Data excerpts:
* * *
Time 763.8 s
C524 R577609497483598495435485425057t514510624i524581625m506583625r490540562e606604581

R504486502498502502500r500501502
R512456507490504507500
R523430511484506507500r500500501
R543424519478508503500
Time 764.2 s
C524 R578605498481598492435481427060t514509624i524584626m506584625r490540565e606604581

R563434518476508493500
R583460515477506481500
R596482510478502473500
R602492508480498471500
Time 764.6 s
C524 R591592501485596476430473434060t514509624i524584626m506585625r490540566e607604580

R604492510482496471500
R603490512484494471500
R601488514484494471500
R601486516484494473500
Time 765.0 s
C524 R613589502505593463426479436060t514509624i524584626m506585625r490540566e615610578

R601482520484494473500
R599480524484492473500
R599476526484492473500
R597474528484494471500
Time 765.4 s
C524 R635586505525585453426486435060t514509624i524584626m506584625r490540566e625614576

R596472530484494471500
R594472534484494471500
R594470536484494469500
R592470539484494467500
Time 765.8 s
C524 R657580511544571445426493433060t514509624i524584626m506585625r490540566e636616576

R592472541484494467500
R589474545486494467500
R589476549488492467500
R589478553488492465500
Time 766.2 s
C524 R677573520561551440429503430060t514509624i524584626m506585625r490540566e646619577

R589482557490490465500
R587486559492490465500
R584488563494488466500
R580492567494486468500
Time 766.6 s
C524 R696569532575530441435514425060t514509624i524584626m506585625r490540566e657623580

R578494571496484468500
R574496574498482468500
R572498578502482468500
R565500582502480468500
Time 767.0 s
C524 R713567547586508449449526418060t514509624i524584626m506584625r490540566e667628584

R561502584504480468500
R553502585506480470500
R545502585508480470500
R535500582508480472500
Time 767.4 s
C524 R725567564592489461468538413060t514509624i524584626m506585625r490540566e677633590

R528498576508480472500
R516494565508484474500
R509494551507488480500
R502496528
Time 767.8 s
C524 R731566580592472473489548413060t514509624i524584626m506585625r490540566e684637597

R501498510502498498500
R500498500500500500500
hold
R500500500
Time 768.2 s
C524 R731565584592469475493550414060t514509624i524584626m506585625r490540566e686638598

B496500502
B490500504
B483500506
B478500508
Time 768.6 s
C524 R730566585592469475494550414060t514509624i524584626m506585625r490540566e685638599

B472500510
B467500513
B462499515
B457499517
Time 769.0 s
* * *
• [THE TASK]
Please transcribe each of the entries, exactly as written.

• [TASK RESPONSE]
Time 763.8 s
C524 R577609497483598495435485425057t514510624i524581625m506583625r490540562e606604581

R504486502498502502500r500501502
R512456507490504507500
R523430511484506507500r500500501
R543424519478508503500
Time 764.2 s
C524 R578605498481598492435481427060t514509624i524584626m506584625r490540565e606604581

R563434518476508493500
R583460515477506481500
R596482510478502473500
R602492508480498471500
Time 764.6 s
C524 R591592501485596476430473434060t514509624i524584626m506585625r490540566e607604580

R604492510482496471500
R603490512484494471500
R601488514484494471500
R601486516484494473500
Time 765.0 s
C524 R613589502505593463426479436060t514509624i524584626m506585625r490540566e615610578

R601482520484494473500
R599480524484492473500
R599476526484492473500
R597474528484494471500
Time 765.4 s
C524 R635586505525585453426486435060t514509624i524584626m506584625r490540566e625614576

R596472530484494471500
R594472534484494471500
R594470536484494469500
R592470539484494467500
Time 765.8 s
C524 R657580511544571445426493433060t514509624i524584626m506585625r490540566e636616576

R592472541484494467500
R589474545486494467500
R589476549488492467500
R589478553488492465500
Time 766.2 s
C524 R677573520561551440429503430060t514509624i524584626m506585625r490540566e646619577

R589482557490490465500
R587486559492490465500
R584488563494488466500
R580492567494486468500
Time 766.6 s
C524 R696569532575530441435514425060t514509624i524584626m506585625r490540566e657623580

R578494571496484468500
R574496574498482468500
R572498578502482468500
R565500582502480468500
Time 767.0 s
C524 R713567547586508449449526418060t514509624i524584626m506584625r490540566e667628584

R561502584504480468500
R553502585506480470500
R545502585508480470500
R535500582508480472500
Time 767.4 s
C524 R725567564592489461468538413060t514509624i524584626m506585625r490540566e677633590

R528498576508480472500
R516494565508484474500
R509494551507488480500
R502496528
Time 767.8 s
C524 R731566580592472473489548413060t514509624i524584626m506585625r490540566e684637597

R501498510502498498500
R500498500500500500500
hold
R500500500
Time 768.2 s
C524 R731565584592469475493550414060t514509624i524584626m506585625r490540566e686638598

B496500502
B490500504
B483500506
B478500508
Time 768.6 s
C524 R730566585592469475494550414060t514509624i524584626m506585625r490540566e685638599

B472500510
B467500513
B462499515
B457499517
Time 769.0 s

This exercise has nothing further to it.